Here's a simple example of how to use the main extract_entities function.

import asyncio
from pydantic import BaseModel, Field
from typing import List

# Import the main extraction function
from py_name_entity_recognition import extract_entities
# Import the visualization utility
from py_name_entity_recognition.observability.visualization import display_biores

# 1. Define your extraction schema using Pydantic
class UserInfo(BaseModel):
    """Schema for extracting user information."""
    Person: List[str] = Field(description="The full name of a person.")
    Location: List[str] = Field(description="A city, state, or country.")
    Company: List[str] = Field(description="The name of a company or organization.")

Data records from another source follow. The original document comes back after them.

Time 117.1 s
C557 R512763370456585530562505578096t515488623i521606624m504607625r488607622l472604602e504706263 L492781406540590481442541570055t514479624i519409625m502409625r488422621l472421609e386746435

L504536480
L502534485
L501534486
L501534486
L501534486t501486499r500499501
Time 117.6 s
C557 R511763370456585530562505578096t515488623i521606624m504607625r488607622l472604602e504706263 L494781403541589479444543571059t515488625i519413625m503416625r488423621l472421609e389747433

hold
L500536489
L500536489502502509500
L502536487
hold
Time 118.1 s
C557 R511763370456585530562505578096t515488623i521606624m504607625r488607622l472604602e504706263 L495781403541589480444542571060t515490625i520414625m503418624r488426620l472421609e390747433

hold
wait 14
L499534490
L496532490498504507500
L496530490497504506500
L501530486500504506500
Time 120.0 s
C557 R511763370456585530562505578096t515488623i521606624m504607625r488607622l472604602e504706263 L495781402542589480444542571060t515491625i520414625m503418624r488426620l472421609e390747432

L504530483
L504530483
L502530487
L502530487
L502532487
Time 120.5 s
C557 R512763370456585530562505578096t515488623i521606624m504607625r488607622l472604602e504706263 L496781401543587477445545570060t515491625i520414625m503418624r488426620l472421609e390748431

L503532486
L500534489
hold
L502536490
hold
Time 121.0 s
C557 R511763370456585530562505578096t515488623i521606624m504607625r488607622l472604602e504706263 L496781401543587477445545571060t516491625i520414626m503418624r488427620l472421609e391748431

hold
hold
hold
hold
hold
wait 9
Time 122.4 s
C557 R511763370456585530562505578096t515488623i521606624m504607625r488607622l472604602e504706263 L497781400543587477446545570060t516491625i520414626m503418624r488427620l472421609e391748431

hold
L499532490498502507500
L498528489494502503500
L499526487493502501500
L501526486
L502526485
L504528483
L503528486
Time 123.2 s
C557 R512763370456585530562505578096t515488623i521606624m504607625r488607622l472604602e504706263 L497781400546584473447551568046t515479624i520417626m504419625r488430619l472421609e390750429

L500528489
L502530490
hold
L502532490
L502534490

# 2. Define the text you want to process
text = "John Doe, a software engineer at Google, lives in New York. He is meeting with Jane Smith from Microsoft tomorrow."

# 3. Run the extraction
async def main():
    # Use the default 'lcel' mode for fast extraction
    print("--- Running in LCEL Mode ---")
    conll_output = await extract_entities(
        input_data=text,
        schema=UserInfo
    )
    print(conll_output)

    # Display the result as color-coded HTML (works best in Jupyter)
    display_biores(conll_output)

    # Get the output in a structured JSON format
    print("\n--- Running with JSON Output ---")
    json_output = await extract_entities(
        input_data=text,
        schema=UserInfo,
        output_format="json"
    )
    print(json_output)

    # Use the 'agentic' mode for higher accuracy and self-correction
    print("\n--- Running in Agentic Mode ---")
    agentic_output = await extract_entities(
        input_data=text,
        schema=UserInfo,
        mode="agentic"
    )
    display_biores(agentic_output)

# Run the async main function
if __name__ == "__main__":
    asyncio.run(main())

This example demonstrates the core functionality of the package, including schema definition, running different extraction modes, and formatting the output.